2. A new paper published in the Harvard Environmental Law Review – by David Arkush of Public Citizen and Donald Braman of the George Washington University Law School – posits whether fossil fuel companies should be charged with homicide. The authors argue these corporations “have not simply been lying to the public, they have been killing members of the public at an accelerating rate, and prosecutors should bring that crime to the public’s attention.”
3. In the wake of the Silicon Valley Bank collapse, Senate Health, Education, Labor, and Pensions Committee Chairman Bernie Sanders has introduced legislation that would bar big bank executives from serving on Federal Reserve Boards. Chairman Sanders said “The Fed has got to become a more democratic institution that is responsive to the needs of working people and the middle class.”

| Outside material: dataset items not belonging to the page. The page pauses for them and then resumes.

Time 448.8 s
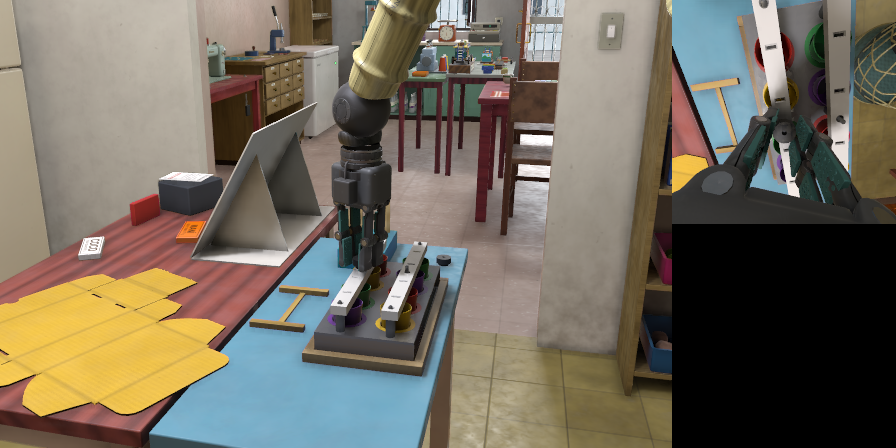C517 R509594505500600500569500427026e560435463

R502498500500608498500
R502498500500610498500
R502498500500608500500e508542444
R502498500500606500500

4. The Huffington Post reports that Rep. Ilhan Omar has introduced a bill to “Condemn Anti-Muslim Hate.” The bill was crafted to honor the 51 Muslims killed in Christchurch, New Zealand in 2019, and it was introduced on the first day of Ramadan. Omar is quoted saying “We...know that this increase in hate is not isolated to only Muslims. Church bombings, synagogue attacks, and racial hate crimes are also on the rise. In order to confront the evils of religious bigotry and hatred, we must come to understand that all our destinies are linked.”
5. An investigation by Morgan Baskin of DCist found that “local developers are buying rent-controlled apartments, clearing out existing tenants, and marketing to housing choice voucher holders” because the DC Housing Authority engages in routine over-payments. In so doing, these developers are “eroding affordable housing.”
6. In Brazil, Democracy Now! reports that the Lula government has successfully removed “almost all illegal gold mining operations…from Yanomami Indigenous territory.” Lula campaigned on the promise to remove these mining operations, which have “displaced people, devastated the land and food resources, and contaminated rivers with mercury.”
7. Ever have a hard time canceling a subscription or recurring fee online? In a video by More Perfect Union, FTC Chair Lina Khan explained how the agency is taking aim at a pervasive corporate manipulation tactic nicknamed “click to subscribe, call to cancel” in which companies make it easy to sign up for a service, but make it very difficult to cancel it. The new rule – called “click to cancel” – would mandate that (1) it must be as easy to cancel a service as it is to sign up for it and (2) consumers must be able to cancel using the same method they used to sign up.
8. From PBS: In Florida, Governor DeSantis is expanding the “Don’t Say Gay” censorship law to high-schools. Supporters of this bill had previously insisted that it was only intended to curtail discussions of sensitive topics for young children. This expansion clearly undermines that argument.
9. In Chicago, the International Committee of the Democratic Socialists of America hosted Cuban Ambassador Lianys Torres Rivera at the 35th Ward - 8th District Office for a meeting with local elected officials and faith leaders. They discussed the harmful U.S. embargo and strengthening goodwill between the people of Cuba and the United States. This meeting was attended by Cook County Commissioner Anthony J. Quezada and Aldermen Carlos Ramirez-Rosa, Byron Sigcho Lopez, and Rossana Rodriguez.
10. From the New York Times: At a chocolate factory in Reading, Pennsylvania, a massive explosion has left at least seven dead and more missing. Activists are calling for a thorough and swift investigation into the factory’s owners, the R.M. Palmer Company.